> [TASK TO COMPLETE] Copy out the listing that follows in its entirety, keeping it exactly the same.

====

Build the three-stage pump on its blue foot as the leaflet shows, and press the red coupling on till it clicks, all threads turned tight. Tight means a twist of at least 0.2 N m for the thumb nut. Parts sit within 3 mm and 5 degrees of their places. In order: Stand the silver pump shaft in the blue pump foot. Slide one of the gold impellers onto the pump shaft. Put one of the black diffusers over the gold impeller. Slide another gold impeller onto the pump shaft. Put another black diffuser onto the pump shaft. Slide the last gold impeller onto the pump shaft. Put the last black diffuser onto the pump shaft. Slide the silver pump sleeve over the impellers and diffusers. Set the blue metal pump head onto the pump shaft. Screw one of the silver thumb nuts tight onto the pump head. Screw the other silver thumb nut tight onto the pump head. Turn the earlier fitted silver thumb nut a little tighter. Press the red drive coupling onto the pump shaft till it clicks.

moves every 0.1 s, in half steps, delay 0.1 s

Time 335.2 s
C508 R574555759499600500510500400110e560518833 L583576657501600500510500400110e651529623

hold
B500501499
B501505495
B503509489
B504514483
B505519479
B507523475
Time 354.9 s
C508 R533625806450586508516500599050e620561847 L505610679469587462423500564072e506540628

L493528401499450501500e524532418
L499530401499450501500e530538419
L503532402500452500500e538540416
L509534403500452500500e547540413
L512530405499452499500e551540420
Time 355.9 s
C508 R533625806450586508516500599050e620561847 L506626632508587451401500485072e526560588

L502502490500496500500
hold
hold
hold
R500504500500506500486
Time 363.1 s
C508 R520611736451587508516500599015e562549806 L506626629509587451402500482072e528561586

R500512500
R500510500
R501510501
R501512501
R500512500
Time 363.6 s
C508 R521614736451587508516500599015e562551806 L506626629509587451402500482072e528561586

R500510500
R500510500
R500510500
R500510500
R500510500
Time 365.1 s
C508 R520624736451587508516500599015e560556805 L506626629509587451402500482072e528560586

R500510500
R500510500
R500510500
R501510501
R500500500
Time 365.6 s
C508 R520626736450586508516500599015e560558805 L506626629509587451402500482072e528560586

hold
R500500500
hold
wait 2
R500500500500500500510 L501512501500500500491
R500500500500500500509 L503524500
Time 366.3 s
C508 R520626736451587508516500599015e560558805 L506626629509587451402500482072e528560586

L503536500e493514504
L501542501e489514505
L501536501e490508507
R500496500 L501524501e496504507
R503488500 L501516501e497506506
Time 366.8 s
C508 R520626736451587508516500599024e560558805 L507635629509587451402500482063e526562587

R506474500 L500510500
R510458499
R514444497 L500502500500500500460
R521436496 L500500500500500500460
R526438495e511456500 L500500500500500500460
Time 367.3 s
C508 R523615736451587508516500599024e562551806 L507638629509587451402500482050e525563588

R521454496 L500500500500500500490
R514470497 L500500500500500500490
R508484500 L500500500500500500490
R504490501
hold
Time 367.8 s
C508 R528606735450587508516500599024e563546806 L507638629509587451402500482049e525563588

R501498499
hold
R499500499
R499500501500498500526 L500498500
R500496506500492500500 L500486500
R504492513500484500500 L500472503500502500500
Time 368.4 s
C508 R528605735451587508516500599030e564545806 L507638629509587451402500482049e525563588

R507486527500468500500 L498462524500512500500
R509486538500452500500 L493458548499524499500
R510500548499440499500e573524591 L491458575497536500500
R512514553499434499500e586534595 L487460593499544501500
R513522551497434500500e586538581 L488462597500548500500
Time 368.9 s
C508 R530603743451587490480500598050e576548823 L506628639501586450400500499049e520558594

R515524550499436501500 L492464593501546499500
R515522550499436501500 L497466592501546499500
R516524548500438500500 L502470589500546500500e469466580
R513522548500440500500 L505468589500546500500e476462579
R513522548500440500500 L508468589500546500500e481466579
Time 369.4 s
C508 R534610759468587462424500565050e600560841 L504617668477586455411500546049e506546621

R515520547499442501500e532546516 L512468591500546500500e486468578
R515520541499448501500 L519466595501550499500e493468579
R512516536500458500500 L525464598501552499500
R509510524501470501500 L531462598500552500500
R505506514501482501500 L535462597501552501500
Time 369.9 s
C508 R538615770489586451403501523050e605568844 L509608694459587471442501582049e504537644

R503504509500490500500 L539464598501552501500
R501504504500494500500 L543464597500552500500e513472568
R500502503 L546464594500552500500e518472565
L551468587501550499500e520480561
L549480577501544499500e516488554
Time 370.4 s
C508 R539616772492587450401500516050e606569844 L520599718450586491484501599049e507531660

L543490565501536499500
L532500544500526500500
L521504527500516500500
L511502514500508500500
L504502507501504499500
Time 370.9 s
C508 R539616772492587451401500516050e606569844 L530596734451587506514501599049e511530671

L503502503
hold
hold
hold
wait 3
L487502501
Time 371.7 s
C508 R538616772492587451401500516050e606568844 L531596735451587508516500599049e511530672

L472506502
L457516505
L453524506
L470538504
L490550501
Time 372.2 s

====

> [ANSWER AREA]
Build the three-stage pump on its blue foot as the leaflet shows, and press the red coupling on till it clicks, all threads turned tight. Tight means a twist of at least 0.2 N m for the thumb nut. Parts sit within 3 mm and 5 degrees of their places. In order: Stand the silver pump shaft in the blue pump foot. Slide one of the gold impellers onto the pump shaft. Put one of the black diffusers over the gold impeller. Slide another gold impeller onto the pump shaft. Put another black diffuser onto the pump shaft. Slide the last gold impeller onto the pump shaft. Put the last black diffuser onto the pump shaft. Slide the silver pump sleeve over the impellers and diffusers. Set the blue metal pump head onto the pump shaft. Screw one of the silver thumb nuts tight onto the pump head. Screw the other silver thumb nut tight onto the pump head. Turn the earlier fitted silver thumb nut a little tighter. Press the red drive coupling onto the pump shaft till it clicks.

moves every 0.1 s, in half steps, delay 0.1 s

Time 335.2 s
C508 R574555759499600500510500400110e560518833 L583576657501600500510500400110e651529623

hold
B500501499
B501505495
B503509489
B504514483
B505519479
B507523475
Time 354.9 s
C508 R533625806450586508516500599050e620561847 L505610679469587462423500564072e506540628

L493528401499450501500e524532418
L499530401499450501500e530538419
L503532402500452500500e538540416
L509534403500452500500e547540413
L512530405499452499500e551540420
Time 355.9 s
C508 R533625806450586508516500599050e620561847 L506626632508587451401500485072e526560588

L502502490500496500500
hold
hold
hold
R500504500500506500486
Time 363.1 s
C508 R520611736451587508516500599015e562549806 L506626629509587451402500482072e528561586

R500512500
R500510500
R501510501
R501512501
R500512500
Time 363.6 s
C508 R521614736451587508516500599015e562551806 L506626629509587451402500482072e528561586

R500510500
R500510500
R500510500
R500510500
R500510500
Time 365.1 s
C508 R520624736451587508516500599015e560556805 L506626629509587451402500482072e528560586

R500510500
R500510500
R500510500
R501510501
R500500500
Time 365.6 s
C508 R520626736450586508516500599015e560558805 L506626629509587451402500482072e528560586

hold
R500500500
hold
wait 2
R500500500500500500510 L501512501500500500491
R500500500500500500509 L503524500
Time 366.3 s
C508 R520626736451587508516500599015e560558805 L506626629509587451402500482072e528560586

L503536500e493514504
L501542501e489514505
L501536501e490508507
R500496500 L501524501e496504507
R503488500 L501516501e497506506
Time 366.8 s
C508 R520626736451587508516500599024e560558805 L507635629509587451402500482063e526562587

R506474500 L500510500
R510458499
R514444497 L500502500500500500460
R521436496 L500500500500500500460
R526438495e511456500 L500500500500500500460
Time 367.3 s
C508 R523615736451587508516500599024e562551806 L507638629509587451402500482050e525563588

R521454496 L500500500500500500490
R514470497 L500500500500500500490
R508484500 L500500500500500500490
R504490501
hold
Time 367.8 s
C508 R528606735450587508516500599024e563546806 L507638629509587451402500482049e525563588

R501498499
hold
R499500499
R499500501500498500526 L500498500
R500496506500492500500 L500486500
R504492513500484500500 L500472503500502500500
Time 368.4 s
C508 R528605735451587508516500599030e564545806 L507638629509587451402500482049e525563588

R507486527500468500500 L498462524500512500500
R509486538500452500500 L493458548499524499500
R510500548499440499500e573524591 L491458575497536500500
R512514553499434499500e586534595 L487460593499544501500
R513522551497434500500e586538581 L488462597500548500500
Time 368.9 s
C508 R530603743451587490480500598050e576548823 L506628639501586450400500499049e520558594

R515524550499436501500 L492464593501546499500
R515522550499436501500 L497466592501546499500
R516524548500438500500 L502470589500546500500e469466580
R513522548500440500500 L505468589500546500500e476462579
R513522548500440500500 L508468589500546500500e481466579
Time 369.4 s
C508 R534610759468587462424500565050e600560841 L504617668477586455411500546049e506546621

R515520547499442501500e532546516 L512468591500546500500e486468578
R515520541499448501500 L519466595501550499500e493468579
R512516536500458500500 L525464598501552499500
R509510524501470501500 L531462598500552500500
R505506514501482501500 L535462597501552501500
Time 369.9 s
C508 R538615770489586451403501523050e605568844 L509608694459587471442501582049e504537644

R503504509500490500500 L539464598501552501500
R501504504500494500500 L543464597500552500500e513472568
R500502503 L546464594500552500500e518472565
L551468587501550499500e520480561
L549480577501544499500e516488554
Time 370.4 s
C508 R539616772492587450401500516050e606569844 L520599718450586491484501599049e507531660

L543490565501536499500
L532500544500526500500
L521504527500516500500
L511502514500508500500
L504502507501504499500
Time 370.9 s
C508 R539616772492587451401500516050e606569844 L530596734451587506514501599049e511530671

L503502503
hold
hold
hold
wait 3
L487502501
Time 371.7 s
C508 R538616772492587451401500516050e606568844 L531596735451587508516500599049e511530672

L472506502
L457516505
L453524506
L470538504
L490550501
Time 372.2 s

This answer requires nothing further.